Re-ageing caution. Rescheduling resets the days-past-due counter. Where default is defined purely on days past due, restructuring can move an exposure out of default with no improvement in the borrower's position. This is why distressed restructuring is itself an unlikeliness-to-pay trigger in most well-designed frameworks.

Common Pitfalls

  • Multiple inconsistent definitions across collections, credit modelling, accounting and regulatory reporting within the same institution.

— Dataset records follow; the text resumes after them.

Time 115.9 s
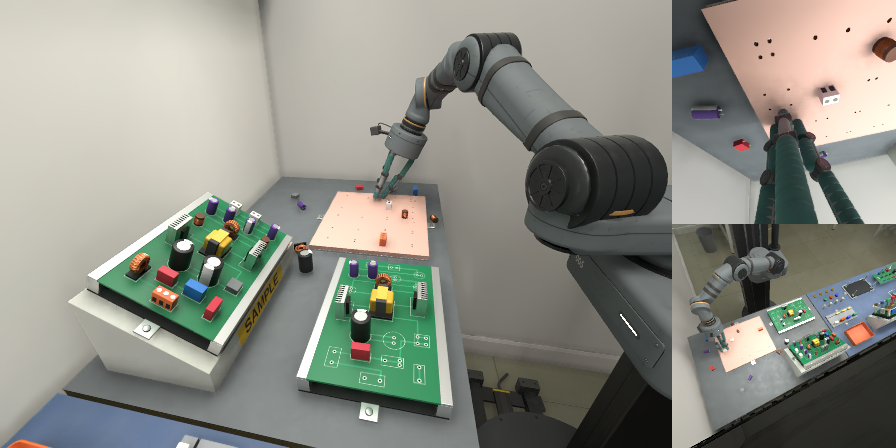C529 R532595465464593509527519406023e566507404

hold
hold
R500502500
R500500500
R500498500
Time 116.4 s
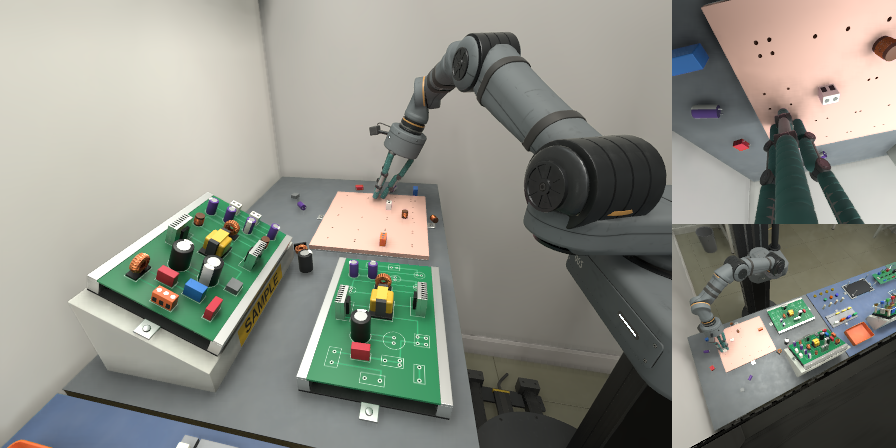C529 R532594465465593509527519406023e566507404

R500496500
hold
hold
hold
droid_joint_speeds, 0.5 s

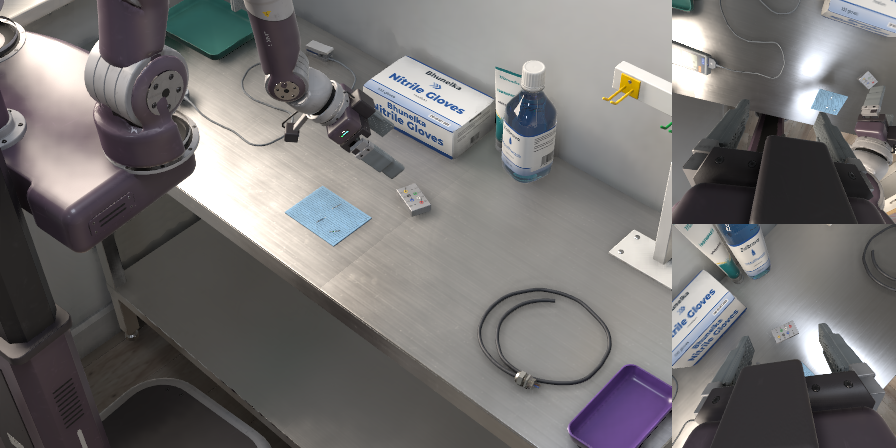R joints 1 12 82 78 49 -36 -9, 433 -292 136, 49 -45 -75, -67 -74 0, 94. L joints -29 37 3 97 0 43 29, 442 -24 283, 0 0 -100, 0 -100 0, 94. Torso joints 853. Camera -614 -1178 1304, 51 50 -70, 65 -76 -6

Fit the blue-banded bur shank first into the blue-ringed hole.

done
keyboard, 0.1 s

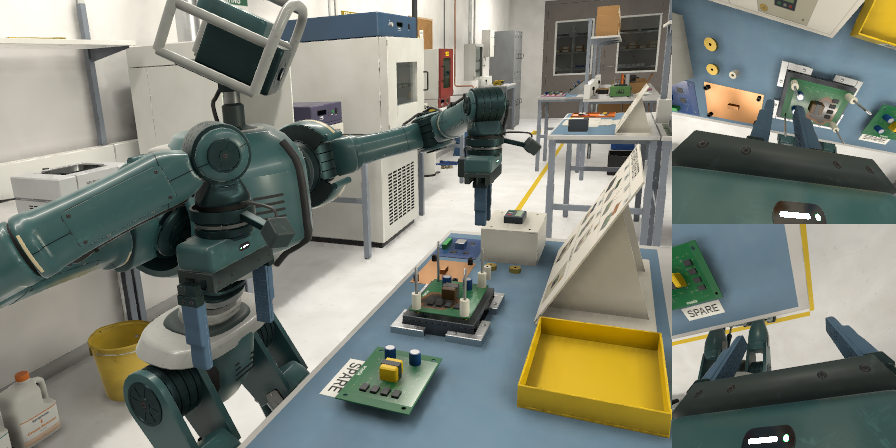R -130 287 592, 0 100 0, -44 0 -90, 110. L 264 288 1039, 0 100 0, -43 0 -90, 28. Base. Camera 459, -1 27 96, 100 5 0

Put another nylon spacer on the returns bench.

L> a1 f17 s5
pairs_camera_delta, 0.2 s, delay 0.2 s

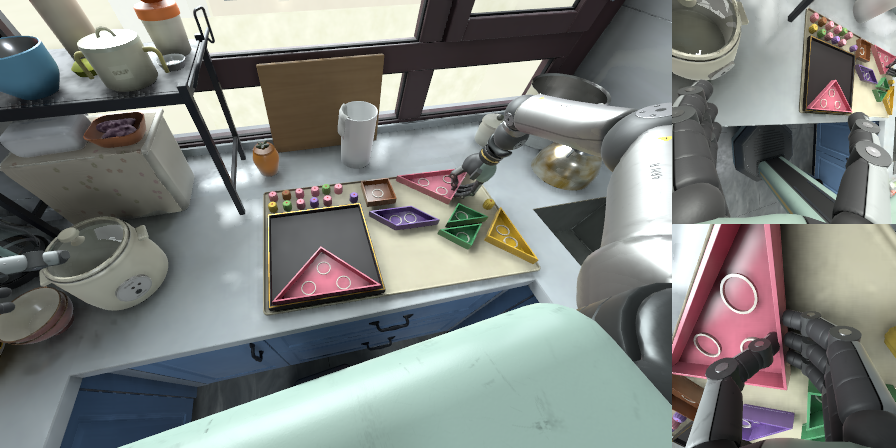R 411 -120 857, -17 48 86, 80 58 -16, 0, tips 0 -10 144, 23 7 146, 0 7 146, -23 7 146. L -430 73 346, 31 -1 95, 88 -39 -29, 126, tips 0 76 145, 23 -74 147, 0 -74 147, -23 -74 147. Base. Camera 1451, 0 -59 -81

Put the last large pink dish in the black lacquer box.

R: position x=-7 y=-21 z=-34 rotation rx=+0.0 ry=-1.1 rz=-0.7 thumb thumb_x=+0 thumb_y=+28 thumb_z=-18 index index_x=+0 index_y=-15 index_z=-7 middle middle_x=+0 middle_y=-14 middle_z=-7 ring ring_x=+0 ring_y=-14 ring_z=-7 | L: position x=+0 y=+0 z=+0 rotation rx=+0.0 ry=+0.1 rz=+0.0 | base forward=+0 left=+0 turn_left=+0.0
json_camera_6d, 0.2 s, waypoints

  • Not stating count versus value when quoting a default rate.
  • Period rates during growth β€” dilution makes them look better than they are.
  • No materiality threshold, so immaterial shortfalls trigger technical defaults.
  • Partial payments resetting the clock β€” where a small payment re-ages the account without addressing the arrears, the metric improves while the exposure does not.
  • Ignoring the qualitative test, treating default as a purely mechanical days-past-due calculation and missing exposures that are plainly unlikely to be repaid.
  • Failing to define the observation window in cohort analysis β€” a 6-month and a 24-month default rate on the same cohort are entirely different numbers.